U.S. Order Forces Anthropic to Suspend Fable 5, Mythos 5


TL;DR

  • Access Order: The U.S. government has ordered foreign-national access limits for Claude Fable 5 and Claude Mythos 5.
  • Customer Impact: Anthropic says compliance requires disabling both models broadly while it seeks narrower controls.
  • Security Dispute: The company disputes whether verbal jailbreak evidence justifies recalling commercially used models.
  • Policy Stakes: The order pushes U.S. export-control logic from AI chips toward deployed model access.

On June 12, Anthropic received a U.S. directive ordering foreign-national access to Fable 5 and Mythos 5 and at 5:21 p.m. ET cut access to all users as a result. The company’s compliance reaches customers beyond the non-U.S. citizens named in the order.

Customers face broader disruption than the legal target suggests because Anthropic will disable both models while it tries to resolve the restriction, as non-U.S. citizens, including foreign-national employees, fall inside the order’s scope. Anthropic kept the rest of its product line outside the shutdown.
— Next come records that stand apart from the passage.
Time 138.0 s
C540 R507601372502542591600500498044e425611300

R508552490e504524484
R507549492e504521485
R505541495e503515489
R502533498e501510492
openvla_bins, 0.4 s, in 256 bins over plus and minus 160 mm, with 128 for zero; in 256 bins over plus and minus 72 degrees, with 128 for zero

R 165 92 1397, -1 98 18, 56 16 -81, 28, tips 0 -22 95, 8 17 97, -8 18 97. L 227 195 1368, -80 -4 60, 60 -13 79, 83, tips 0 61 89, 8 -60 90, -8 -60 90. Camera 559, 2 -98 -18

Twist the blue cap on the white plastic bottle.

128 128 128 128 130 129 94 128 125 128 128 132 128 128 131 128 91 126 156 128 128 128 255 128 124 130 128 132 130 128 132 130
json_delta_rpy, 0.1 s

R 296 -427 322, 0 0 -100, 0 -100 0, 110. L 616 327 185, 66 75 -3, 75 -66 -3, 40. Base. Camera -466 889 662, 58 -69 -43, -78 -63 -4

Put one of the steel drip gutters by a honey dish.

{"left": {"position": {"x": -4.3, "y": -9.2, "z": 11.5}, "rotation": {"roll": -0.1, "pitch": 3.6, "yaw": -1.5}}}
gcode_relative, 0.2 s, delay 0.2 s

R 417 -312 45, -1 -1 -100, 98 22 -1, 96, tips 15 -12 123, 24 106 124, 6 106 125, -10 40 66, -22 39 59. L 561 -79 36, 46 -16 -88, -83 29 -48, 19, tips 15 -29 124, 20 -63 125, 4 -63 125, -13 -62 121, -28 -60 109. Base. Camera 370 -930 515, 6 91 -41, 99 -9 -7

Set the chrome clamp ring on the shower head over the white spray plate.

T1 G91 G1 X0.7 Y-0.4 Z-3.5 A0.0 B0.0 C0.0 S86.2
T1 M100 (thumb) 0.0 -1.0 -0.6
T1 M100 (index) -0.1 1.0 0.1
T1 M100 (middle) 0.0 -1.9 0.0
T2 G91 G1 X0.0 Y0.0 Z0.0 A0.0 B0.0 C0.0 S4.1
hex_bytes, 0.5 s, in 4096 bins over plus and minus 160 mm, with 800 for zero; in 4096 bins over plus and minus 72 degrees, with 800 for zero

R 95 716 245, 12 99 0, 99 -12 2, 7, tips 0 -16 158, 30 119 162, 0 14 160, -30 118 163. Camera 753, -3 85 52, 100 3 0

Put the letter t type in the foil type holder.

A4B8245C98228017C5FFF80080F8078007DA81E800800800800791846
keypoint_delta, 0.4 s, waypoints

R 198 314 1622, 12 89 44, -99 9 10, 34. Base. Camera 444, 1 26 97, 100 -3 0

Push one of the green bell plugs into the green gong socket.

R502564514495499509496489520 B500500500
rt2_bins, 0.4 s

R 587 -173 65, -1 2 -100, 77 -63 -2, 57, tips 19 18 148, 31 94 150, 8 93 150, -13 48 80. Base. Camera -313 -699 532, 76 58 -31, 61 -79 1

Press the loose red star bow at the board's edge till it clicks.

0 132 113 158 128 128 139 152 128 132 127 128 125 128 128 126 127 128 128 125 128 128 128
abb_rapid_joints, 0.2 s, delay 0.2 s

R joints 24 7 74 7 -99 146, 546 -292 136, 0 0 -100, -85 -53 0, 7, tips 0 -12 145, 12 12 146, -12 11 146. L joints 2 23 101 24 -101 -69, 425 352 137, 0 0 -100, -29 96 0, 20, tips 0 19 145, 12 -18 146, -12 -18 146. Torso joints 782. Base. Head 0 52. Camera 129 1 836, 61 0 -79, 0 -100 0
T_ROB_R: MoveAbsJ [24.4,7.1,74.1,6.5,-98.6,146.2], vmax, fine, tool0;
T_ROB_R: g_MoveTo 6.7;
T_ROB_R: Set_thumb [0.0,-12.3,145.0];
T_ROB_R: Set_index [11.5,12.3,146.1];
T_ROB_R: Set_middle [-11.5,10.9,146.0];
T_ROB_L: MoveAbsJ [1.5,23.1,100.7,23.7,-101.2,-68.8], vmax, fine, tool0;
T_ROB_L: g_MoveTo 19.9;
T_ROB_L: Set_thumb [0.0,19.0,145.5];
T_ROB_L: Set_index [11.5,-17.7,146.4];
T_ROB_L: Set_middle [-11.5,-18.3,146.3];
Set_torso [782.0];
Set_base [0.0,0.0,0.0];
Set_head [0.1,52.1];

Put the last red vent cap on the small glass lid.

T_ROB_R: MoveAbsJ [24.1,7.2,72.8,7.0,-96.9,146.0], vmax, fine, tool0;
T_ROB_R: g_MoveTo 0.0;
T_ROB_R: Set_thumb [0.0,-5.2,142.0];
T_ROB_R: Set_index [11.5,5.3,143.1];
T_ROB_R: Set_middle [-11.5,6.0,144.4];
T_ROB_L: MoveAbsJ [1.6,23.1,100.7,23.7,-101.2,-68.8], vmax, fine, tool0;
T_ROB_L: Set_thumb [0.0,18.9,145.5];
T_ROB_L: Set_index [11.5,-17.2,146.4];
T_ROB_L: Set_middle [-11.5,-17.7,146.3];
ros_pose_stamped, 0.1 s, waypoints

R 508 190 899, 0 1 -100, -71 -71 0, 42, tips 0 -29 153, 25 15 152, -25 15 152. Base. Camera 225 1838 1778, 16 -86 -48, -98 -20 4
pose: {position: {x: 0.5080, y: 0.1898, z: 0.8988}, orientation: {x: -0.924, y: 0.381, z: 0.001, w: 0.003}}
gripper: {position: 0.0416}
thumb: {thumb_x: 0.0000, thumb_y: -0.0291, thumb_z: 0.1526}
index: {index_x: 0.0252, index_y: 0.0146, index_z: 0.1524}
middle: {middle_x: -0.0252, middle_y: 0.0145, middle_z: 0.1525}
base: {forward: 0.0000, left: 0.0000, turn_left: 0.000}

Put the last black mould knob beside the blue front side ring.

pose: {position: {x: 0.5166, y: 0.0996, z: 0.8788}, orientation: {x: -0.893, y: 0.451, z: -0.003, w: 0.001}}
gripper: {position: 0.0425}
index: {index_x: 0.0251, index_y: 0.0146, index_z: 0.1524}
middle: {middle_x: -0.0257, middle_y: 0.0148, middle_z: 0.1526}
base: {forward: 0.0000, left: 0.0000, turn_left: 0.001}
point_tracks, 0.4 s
Why the Shutdown Reaches All Customers

Claude Fable 5 is Anthropic’s safeguarded Mythos-class model for general use, while Claude Mythos 5 is a less-restricted variant for vetted cyber defenders and key infrastructure providers. The demanded foreign-national access rules are harder to enforce than country-targeted account blocks because they can include employees, contractors, and users inside otherwise permitted organizations.

With that, compliance with the U.S. order restricting access to technology for national-security reasons has also become an availability problem for ordinary customers.

Fable 5 and Mythos 5 run on the same underlying model family. Controls around one safety tier can affect customers who were not part of the suspected government concern, especially when the order attaches to a person’s status rather than only to account location. For teams that already started testing or using the models in production, identity screening demanded from Anthropic potentially becomes a service-risk issue moving forward.